Megalodon is a 2002 American horror film focused on a megalodon, a large extinct species of shark. It takes place out on a deep-sea oil rig. When a deep sea drilling platform penetrates the sea bed in Greenland, it unleashes a prehistoric shark of enormous power and proportions. It is known in the UK and other territories as Sharkzilla.

==Plot==
In the North Atlantic off the coast of Greenland, a highly advanced deep sea oil rig has been recently constructed by the company Nexecon Petroleum, and named "Colossus" for its immense size. This "new" type of oil rig can dig deeper and extract more oil than any other in the world. The fact that this huge rig has been built on fault lines alarms geologists, who are concerned that the delicate ocean floor fault lines in that region might be disturbed through deep drilling, with catastrophic consequences. A reporter, Christen Giddings, has been invited by the CEO of Nexecon, Peter Brazier, to the oil rig in an attempt to address the concerns of the geologists. Christen is accompanied by a trusted cameraman Jake Thompson, who will record their findings. The oil rig's crew seem to be convinced that nothing bad will happen, and are skeptical of the geologists.

Brazier hopes that a documented report on "Colossus" will reveal that his rig has all the necessary safety arrangements and that the region is stable enough for a drilling operation. As the drilling commences, a rich oil deposit is discovered. However, further drilling is not stopped and an "ocean floor fault line" ruptures, which opens a portal to a "mirror" ocean, hidden under the normal ocean for millions of years and containing prehistoric life. An explosion occurs and the drilling system collapses. A team of engineers descend through a glass elevator to assess the situation. A giant animal is spotted approaching, which turns out to be the most powerful and fearsome oceanic predator that ever lived, Otodus megalodon, a giant, 60 ft prehistoric shark.
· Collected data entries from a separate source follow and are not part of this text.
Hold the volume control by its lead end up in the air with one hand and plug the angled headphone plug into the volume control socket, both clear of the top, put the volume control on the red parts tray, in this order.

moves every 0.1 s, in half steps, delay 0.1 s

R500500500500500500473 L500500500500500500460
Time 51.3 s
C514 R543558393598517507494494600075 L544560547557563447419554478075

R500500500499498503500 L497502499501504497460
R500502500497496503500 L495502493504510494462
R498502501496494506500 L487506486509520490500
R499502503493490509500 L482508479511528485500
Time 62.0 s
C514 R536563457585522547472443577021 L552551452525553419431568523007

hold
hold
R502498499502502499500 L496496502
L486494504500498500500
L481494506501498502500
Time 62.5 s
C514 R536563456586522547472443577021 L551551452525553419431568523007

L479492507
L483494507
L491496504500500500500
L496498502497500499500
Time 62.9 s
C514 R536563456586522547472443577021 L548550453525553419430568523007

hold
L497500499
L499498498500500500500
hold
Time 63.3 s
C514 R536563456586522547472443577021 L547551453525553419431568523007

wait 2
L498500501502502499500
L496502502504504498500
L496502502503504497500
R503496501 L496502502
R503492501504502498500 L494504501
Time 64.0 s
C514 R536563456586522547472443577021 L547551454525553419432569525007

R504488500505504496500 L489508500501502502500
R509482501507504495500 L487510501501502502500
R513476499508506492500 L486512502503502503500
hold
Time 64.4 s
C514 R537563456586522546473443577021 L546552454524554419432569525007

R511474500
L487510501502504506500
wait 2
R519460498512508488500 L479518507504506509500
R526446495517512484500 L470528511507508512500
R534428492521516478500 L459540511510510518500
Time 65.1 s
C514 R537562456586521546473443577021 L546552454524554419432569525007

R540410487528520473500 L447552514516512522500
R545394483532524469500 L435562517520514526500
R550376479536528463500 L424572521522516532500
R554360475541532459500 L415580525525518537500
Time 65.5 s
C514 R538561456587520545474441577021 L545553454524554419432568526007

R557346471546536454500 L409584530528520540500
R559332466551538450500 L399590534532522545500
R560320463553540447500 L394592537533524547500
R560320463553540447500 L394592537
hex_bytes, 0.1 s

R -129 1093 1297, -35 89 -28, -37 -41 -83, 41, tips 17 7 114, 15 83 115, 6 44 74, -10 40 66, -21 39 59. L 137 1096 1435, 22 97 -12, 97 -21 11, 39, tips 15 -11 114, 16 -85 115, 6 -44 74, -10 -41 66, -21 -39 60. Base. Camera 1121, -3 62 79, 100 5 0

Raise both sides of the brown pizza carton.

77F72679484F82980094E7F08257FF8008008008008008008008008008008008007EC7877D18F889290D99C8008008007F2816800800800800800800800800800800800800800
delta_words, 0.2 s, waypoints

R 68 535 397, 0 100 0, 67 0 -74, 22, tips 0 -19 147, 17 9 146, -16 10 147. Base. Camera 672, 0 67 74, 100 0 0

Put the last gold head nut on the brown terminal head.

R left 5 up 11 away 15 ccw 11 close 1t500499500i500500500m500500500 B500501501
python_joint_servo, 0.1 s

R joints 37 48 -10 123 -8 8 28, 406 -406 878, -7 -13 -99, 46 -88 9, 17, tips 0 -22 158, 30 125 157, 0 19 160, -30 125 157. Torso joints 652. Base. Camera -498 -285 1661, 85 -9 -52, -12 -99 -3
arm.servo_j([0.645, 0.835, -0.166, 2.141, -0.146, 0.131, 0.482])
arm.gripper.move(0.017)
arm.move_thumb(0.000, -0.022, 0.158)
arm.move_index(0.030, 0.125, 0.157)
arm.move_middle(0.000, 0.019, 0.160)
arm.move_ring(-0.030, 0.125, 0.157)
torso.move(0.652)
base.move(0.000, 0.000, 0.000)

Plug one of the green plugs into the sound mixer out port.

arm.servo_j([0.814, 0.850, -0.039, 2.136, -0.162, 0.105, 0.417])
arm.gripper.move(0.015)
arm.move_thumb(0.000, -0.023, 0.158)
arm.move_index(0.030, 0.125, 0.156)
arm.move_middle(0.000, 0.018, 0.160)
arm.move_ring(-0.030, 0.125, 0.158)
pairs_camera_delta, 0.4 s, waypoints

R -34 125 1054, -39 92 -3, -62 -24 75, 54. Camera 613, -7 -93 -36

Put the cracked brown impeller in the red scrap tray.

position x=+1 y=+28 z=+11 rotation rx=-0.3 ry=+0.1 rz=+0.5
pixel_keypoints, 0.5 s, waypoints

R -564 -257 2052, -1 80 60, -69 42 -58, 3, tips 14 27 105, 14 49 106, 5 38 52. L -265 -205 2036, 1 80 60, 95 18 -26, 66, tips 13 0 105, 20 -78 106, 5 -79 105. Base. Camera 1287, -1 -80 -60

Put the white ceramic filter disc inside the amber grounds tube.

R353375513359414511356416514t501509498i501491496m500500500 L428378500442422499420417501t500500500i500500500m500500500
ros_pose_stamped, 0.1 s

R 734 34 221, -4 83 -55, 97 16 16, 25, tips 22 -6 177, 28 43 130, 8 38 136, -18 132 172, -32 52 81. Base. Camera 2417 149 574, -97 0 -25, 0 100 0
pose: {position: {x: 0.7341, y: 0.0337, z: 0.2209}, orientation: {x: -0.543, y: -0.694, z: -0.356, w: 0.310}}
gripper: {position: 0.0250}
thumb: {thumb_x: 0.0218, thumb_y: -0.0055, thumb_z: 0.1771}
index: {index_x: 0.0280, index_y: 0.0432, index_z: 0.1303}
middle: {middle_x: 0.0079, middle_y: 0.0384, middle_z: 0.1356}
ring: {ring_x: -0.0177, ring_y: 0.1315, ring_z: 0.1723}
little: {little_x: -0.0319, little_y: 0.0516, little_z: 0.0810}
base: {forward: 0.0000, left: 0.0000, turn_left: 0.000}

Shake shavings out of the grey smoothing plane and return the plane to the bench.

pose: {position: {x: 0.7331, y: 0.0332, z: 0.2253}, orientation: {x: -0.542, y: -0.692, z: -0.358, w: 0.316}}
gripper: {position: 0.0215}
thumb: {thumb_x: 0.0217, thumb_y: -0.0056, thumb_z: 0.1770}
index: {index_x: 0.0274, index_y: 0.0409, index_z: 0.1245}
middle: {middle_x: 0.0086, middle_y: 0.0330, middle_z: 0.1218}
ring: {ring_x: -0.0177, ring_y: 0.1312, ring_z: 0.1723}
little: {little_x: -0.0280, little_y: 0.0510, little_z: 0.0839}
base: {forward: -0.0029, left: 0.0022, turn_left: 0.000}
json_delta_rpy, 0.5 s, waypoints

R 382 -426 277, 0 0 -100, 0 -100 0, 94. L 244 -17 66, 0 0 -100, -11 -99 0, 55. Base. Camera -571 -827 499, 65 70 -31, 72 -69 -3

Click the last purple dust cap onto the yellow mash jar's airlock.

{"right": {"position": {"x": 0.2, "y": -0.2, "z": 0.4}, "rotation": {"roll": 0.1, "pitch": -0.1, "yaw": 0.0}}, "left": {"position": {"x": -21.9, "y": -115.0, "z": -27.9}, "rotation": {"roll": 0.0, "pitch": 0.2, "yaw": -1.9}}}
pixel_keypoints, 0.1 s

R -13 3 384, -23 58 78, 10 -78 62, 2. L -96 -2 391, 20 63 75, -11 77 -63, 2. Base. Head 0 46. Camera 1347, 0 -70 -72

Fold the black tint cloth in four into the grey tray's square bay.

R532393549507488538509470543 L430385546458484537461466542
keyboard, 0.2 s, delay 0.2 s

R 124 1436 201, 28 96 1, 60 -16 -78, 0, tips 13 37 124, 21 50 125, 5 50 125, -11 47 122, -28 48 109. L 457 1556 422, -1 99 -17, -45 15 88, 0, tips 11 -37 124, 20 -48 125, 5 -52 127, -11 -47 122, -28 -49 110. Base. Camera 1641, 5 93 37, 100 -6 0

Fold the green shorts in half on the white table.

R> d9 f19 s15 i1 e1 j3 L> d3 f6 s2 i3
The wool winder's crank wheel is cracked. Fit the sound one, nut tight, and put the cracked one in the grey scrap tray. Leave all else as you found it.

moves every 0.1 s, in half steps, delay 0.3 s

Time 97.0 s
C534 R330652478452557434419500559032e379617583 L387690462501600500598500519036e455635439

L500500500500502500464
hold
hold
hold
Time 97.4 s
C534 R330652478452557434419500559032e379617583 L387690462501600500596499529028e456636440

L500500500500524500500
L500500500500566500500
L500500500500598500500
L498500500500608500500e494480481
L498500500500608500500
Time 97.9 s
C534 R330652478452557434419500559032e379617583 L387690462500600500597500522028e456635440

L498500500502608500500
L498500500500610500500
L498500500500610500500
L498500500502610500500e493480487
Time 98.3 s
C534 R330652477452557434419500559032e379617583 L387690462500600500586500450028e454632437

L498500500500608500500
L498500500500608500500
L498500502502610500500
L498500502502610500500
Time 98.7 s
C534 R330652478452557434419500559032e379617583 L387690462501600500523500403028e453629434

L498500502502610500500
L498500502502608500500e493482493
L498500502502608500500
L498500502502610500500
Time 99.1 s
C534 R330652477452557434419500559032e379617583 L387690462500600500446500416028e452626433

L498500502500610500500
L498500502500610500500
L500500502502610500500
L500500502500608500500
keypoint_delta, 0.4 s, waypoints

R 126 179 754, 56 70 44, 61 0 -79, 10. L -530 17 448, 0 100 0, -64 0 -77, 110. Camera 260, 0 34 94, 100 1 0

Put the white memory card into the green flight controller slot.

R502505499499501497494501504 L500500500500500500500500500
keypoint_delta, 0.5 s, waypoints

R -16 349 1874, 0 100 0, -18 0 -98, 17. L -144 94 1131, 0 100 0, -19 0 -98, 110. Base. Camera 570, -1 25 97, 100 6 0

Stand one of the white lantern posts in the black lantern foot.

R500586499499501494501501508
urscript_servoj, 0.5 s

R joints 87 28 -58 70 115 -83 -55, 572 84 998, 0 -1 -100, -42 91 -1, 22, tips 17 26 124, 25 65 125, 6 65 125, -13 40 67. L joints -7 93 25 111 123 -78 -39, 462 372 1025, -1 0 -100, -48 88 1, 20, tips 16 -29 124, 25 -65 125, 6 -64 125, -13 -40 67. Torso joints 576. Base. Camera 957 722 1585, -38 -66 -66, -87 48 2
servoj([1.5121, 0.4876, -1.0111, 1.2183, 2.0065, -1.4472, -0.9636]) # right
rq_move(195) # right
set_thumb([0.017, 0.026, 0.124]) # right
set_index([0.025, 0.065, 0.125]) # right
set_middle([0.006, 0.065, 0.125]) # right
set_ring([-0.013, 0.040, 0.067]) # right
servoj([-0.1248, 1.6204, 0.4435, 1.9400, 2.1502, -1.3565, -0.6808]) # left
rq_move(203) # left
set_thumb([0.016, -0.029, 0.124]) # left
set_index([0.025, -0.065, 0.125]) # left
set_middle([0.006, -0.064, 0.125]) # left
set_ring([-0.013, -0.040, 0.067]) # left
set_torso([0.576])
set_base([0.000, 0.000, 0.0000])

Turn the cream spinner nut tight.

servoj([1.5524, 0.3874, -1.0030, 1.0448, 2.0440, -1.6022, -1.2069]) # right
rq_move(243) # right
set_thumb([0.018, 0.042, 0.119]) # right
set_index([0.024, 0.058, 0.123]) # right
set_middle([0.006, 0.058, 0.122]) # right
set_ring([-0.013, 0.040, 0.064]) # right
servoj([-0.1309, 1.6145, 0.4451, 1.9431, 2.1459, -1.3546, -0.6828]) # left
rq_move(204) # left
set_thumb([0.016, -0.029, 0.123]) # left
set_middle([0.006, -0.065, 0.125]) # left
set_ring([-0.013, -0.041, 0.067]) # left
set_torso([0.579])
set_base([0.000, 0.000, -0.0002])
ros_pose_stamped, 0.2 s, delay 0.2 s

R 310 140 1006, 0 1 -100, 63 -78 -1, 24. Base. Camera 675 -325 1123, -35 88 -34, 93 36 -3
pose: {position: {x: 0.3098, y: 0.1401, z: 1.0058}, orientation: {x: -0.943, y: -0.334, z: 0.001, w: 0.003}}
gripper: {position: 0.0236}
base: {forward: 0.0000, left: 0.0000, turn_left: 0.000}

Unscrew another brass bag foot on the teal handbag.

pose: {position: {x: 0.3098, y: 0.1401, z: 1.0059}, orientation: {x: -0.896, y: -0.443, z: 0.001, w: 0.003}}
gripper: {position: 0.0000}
A struggle for survival ensues as the crew and geologists attempt to escape from "Colossus", during which several people fall victim to the beast. In a desperate move to stop the monster shark, one of the crew members, Ross, lures it to an open space with his small submarine and overloads the fuel tanks of the machine, resulting in a gigantic explosion that kills both him and the beast. The ordeal is not over yet as another megalodon ventures into open waters, passing below a boat with Christen Giddings on board, but she is unaware of its presence.

==Cast==
- Leighanne Littrell as Christen Giddings
- Al Sapienza as Ross Elliot
- Robin Sachs as Peter Brazier
- Jennifer Sommerfield as Amanda "Maz" Zablenko
- Fred Belford as Jack Thompson
- Evan Mirand as R.P. McGinnis
- Mark Sheppard as Mitchell Parks
- Steve Scionti as David Collen

==Releases==
The film was released in Japan during October 2002, and in the United States during February 2004.